Diyetisyen Gizem Karakuş Mutlu, Ramazan ayı boyunca bazı beslenme hataları ve dengesiz beslenme sonucunda metabolizma hızının yavaşladığını iki ana öğün tüketimi sonucunda mide ve barsak sisteminin bu düzene alıştığını ve ramazan ayının sona ermesiyle kişilerde psikolojik olarak aşırı yemek yeme eğiliminin gözlendiğini ifade etti. Mutlu, “Ramazan ayının bitmesiyle ardından hızla fazla miktarda, yağ oranı fazla, kalori içeriği yüksek gıdalar tüketilmesi sonucunda kişilerde bir çok  sağlık problemi oluşabilmektedir. Fazla miktarda ve yağlı besinler tüketimi ile kişilerde gaz, hazımsızlık, mide bulantısı, mide ve barsak sistemi rahatsızlıkları veya tansiyon yükselmesi gibi birçok sağlık problemi görülebilmektedir. Buna bağlı olarak eski yemek alışkanlıklarına yavaş yavaş geçiş yapmak en doğru olanıdır” diye konuştu.

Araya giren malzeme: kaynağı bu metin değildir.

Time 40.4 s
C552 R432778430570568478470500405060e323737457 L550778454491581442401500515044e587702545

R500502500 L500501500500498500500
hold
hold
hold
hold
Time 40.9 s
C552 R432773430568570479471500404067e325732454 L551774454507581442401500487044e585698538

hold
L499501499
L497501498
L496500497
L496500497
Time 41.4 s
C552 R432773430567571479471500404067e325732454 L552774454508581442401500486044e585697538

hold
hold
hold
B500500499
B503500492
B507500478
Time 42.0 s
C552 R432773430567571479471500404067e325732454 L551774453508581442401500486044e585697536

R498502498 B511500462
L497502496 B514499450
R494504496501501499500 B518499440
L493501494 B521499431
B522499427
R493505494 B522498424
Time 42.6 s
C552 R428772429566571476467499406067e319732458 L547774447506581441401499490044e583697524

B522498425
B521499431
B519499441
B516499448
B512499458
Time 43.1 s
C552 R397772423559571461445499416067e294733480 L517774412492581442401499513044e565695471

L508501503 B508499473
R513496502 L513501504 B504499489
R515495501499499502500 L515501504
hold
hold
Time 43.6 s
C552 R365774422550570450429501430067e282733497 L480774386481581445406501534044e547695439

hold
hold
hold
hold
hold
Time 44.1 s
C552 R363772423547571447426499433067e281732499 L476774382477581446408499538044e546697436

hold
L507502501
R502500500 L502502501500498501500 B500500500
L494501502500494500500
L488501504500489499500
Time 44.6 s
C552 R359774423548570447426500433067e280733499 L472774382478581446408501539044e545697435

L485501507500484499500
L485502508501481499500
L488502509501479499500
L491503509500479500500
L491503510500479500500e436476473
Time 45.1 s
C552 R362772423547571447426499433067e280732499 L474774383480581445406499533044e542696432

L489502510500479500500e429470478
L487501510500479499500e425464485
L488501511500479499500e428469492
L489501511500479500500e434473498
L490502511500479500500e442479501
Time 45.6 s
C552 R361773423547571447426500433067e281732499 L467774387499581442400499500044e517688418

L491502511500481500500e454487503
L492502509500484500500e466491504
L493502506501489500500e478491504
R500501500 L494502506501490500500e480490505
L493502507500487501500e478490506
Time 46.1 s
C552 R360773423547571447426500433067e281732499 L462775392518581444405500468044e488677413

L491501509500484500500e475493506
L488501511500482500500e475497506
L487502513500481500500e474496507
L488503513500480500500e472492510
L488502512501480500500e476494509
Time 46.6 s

Diyetisyen Gizem Karakuş Mutlu Ramazan Bayramıyla birlikte yapılması gerekenleri şu şekilde sıraladı;

Bayram sabahı hafif bir kahvaltı ile güne başlanmalıdır. Kahvaltıda kızartma, kavurma yöntemleriyle pişirilmiş besinler yenilmemelidir. Bayram ziyaretlerinde geleneksel olarak tatlı ikramı olacağından kahvaltıda şeker, bal vb. tatlı besinlerin bulundurulmaması yararlı olacaktır. Domates, salatalık, maydanoz, taze biber vb. çiğ sebzeler bolca tüketilmeli, az yağlı peynir tercih edilmelidir. Haşlanmış yumurta tercih edilmelidir. Sucuk, salam, sosis vb yağlı besinlerden, börek vb. hamur işi gıdalardan sakınılmalıdır.

Ramazan ayının sonlanması ile beraber tüketilecek yiyeceklerin miktarı aniden arttırılmamalıdır. Öğün araları en az 2 en fazla 4-5 saat olacak şekilde düzenlenmelidir.

Ramazan bayramı süresince mide ve bağırsak rahatsızlıkları yaşanmaması için fazla şeker ve şekerli gıdaların (tatlılar, çikolata vb) tüketimine dikkat edilmeli, çevrenin ısrarcı tutumlarından ve aşırı yeme eğiliminden mümkün olduğunca uzak kalınmalıdır.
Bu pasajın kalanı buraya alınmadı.